HyperThreading performance issues on Haswell

TimP · ‎09-28-2014

I've noted some peculiarities about behavior of HyperThreading on Haswell CPUs, on which I haven't been able to find any discussion.

On my Ultrabook, I don't find any BIOS menu option to disable HyperThreading. In OpenMP benchmarks (Windows 8.1), I find that allowing num_threads to default to the number of logicals degrades performance of subsequent single threaded code, typically by 30%, in comparison with setting num_threads to number of cores and OMP_PROC_BIND=spread, when running benchmarks compiled by Intel C++ or Fortran. Also under Cilk(tm) Plus, cutting CILK_NWORKERS down to the number of physical cores seems to result in more consistent performance. When compiling with gfortran or g++, running the full number of threads doesn't degrade subsequent single thread performance, but there a delay (longer than the expected OpenMP blocking time) in returning to Windows command prompt when the benchmark completes.

On Ultrabook, as you will find by web searches, the BIOS menu can be reached only when starting from power off, not on a power on restart. No one has explained why.

On a new Xeon -v3 server, we found the BIOS menu option to disable HyperThreading, but it fails to boot with HyperThreading disabled. I suggested submission of an IPS issue by the person to whom the platform is registered, but haven't heard of that being done. Our workloads didn't attempt to take advantage of the vast number of logical processors available; as far as we could see, Windows 2012 R2 scheduler is able to distribute threads to separate cores.
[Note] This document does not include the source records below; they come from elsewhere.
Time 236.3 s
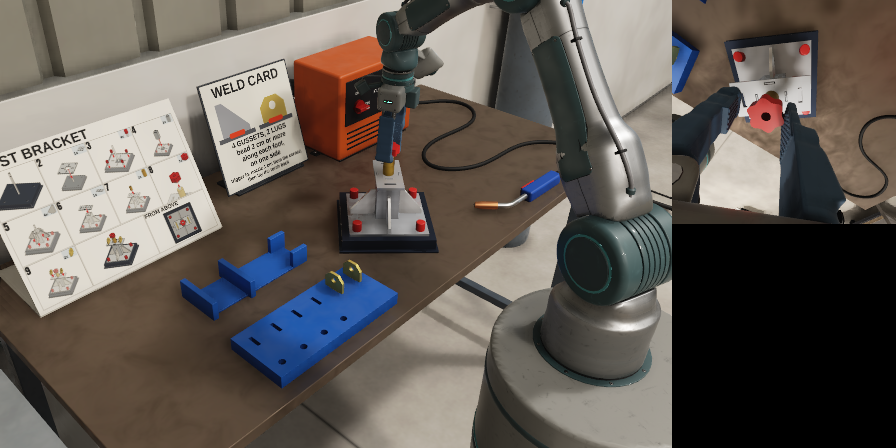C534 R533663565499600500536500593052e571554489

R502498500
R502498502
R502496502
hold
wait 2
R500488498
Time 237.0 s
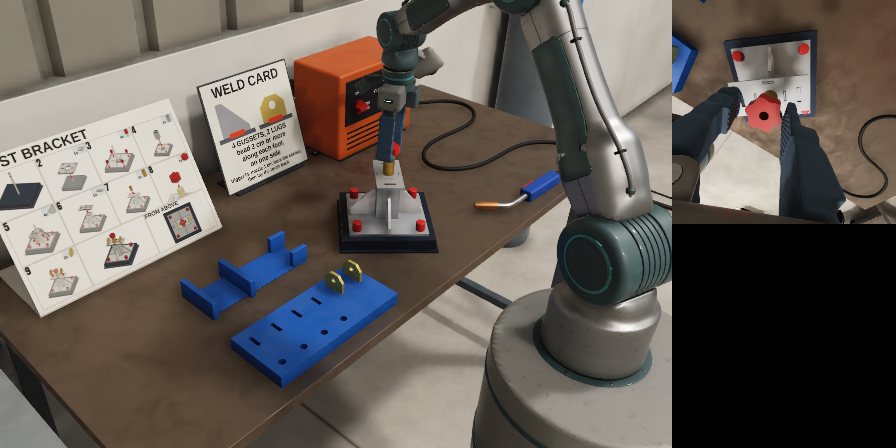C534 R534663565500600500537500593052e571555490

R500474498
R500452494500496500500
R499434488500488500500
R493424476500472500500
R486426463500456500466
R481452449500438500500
VTune analysis reported that our workload incurred 25.9% remote memory accesses, presumably due to threads moving among CPUs, on a -v1 server (HT disabled). I would have liked to know whether HyperThreading would influence this. This figure lends credence to proposals that switching to an OS other than Windows could improve performance by 10% with affinity setting (e.g. taskset). As the VTune with server -v3 support remains under non-disclosure, we weren't able to run that analysis on the -v3, and the BIOS menu issue prevented a non-HT timing test.

Bernard · ‎09-29-2014

>>>On Ultrabook, as you will find by web searches>>>

Do you have Lenovo Yoga ultrabook.

TimP · ‎09-29-2014

iliyapolak wrote:

>>>On Ultrabook, as you will find by web searches>>>

Do you have Lenovo Yoga ultrabook.

Acer Aspire Ultrabook

Bernard · ‎09-29-2014

Did you try to check if there is newer verison of BIOS on the Acer website?

Is there any way to enable/disable HT programmatically from the kernel mode? I was not able to find any info about that.
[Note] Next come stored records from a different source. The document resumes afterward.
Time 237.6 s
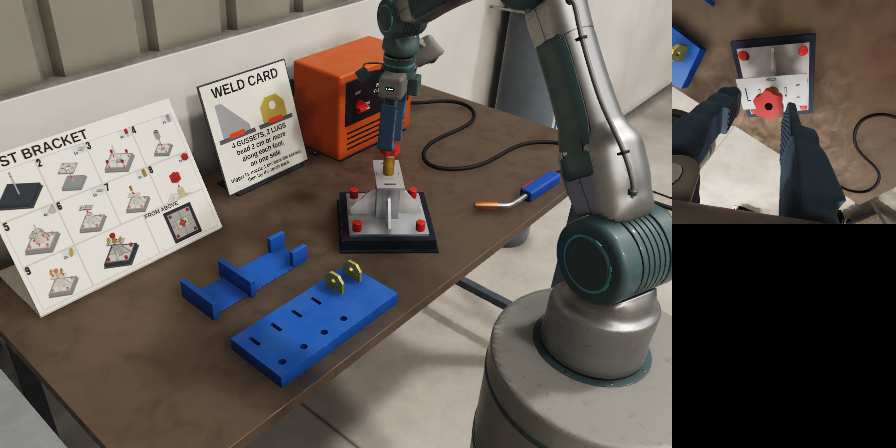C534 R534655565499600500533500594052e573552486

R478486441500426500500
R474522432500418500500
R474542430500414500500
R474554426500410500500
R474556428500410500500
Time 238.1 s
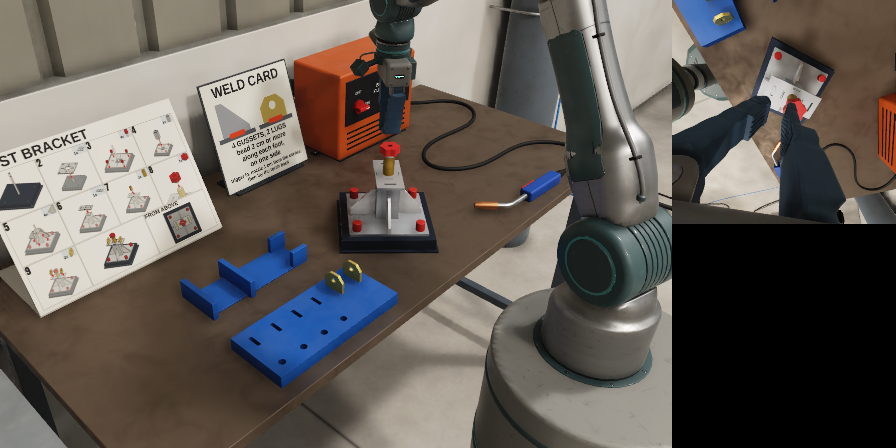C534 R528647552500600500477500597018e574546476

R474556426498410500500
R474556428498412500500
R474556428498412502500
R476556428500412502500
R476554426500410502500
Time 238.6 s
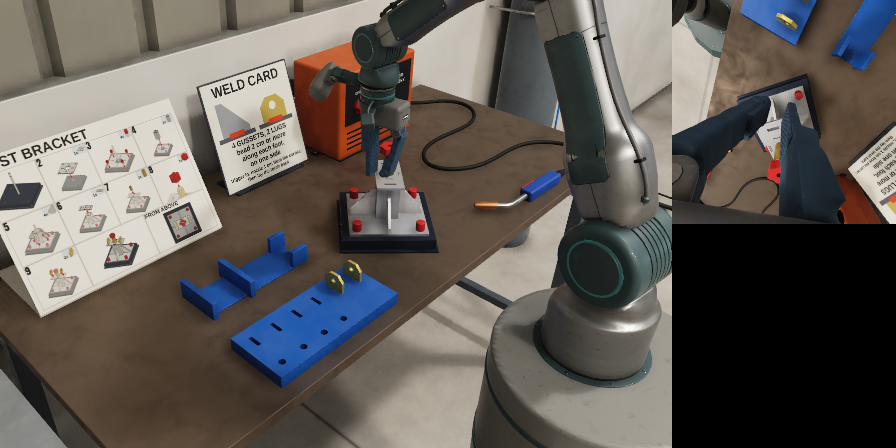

Patrick_F_Intel1 · ‎09-29-2014

Hello Tim,

Can you try disabling Windows 'Fast Startup' feature and see if you can't then disable HT? I don't know if it will fix the problem but it might.

Do enable/disable Fast Startup (on my laptop anyway) do 1) win button+x, 2) select power_options, 3) left menu: 'choose what power buttons do', 4) then select 'change settings which are currently unavailable, 5) now the 'Shutdown Settings' option "Turn on Fast Startup" will be changeable at the bottom of the screen.

The Fast Startup seems to do almost a hibernate on shutdown. On my Lenovo Ultrabook, if Fast Startup is enabled and I disable HT then windows has to boot, then shutdown (without ever letting me login), then boot again. I had to disable windows Fast Startup on another dual-booted laptop in order to be able to read the windows partition from Linux.

Pat

TimP · ‎09-29-2014

I hadn't applied any BIOS or driver updates in recent months, assuming there would be automatic notifications (wrong assumption). However, updates didn't affect the lack of an HT disable option. Updates do appear to improve Synaptics device.

Disabling "fast startup" does make it possible to power down faster, but doesn't change the lack of any HT disable option in BIOS. Interesting to hear that some Ultrabook vendors do have an HT disable. My BIOS has an option to select "legacy" in place of UEFI, but the boot hangs in "legacy" mode.

Having found a way around this strange issue about HyperThreading, I get more consistent comparisons among compilers.

When I restrict the Intel builds to 2 threads running on separate cores, the only kernel in my test suite where gfortran is over 10% faster than ifort is the CASE (Fortran equivalent of C switch).

There are more cases where g++ out-performs ICL than the other way around. I take into account non-portabilities between Intel C++ and g++ such as the need to replace std::max for Intel by fmax with -ffinite-math-only for g++. Each compiler optimizes some cases of STL transform() which the other doesn't.

The recent major release of Intel compilers corrected cases where compiler generated fast_memcpy calls were degrading performance. A corollary is that plain C code is preferred over memcpy() for best performance.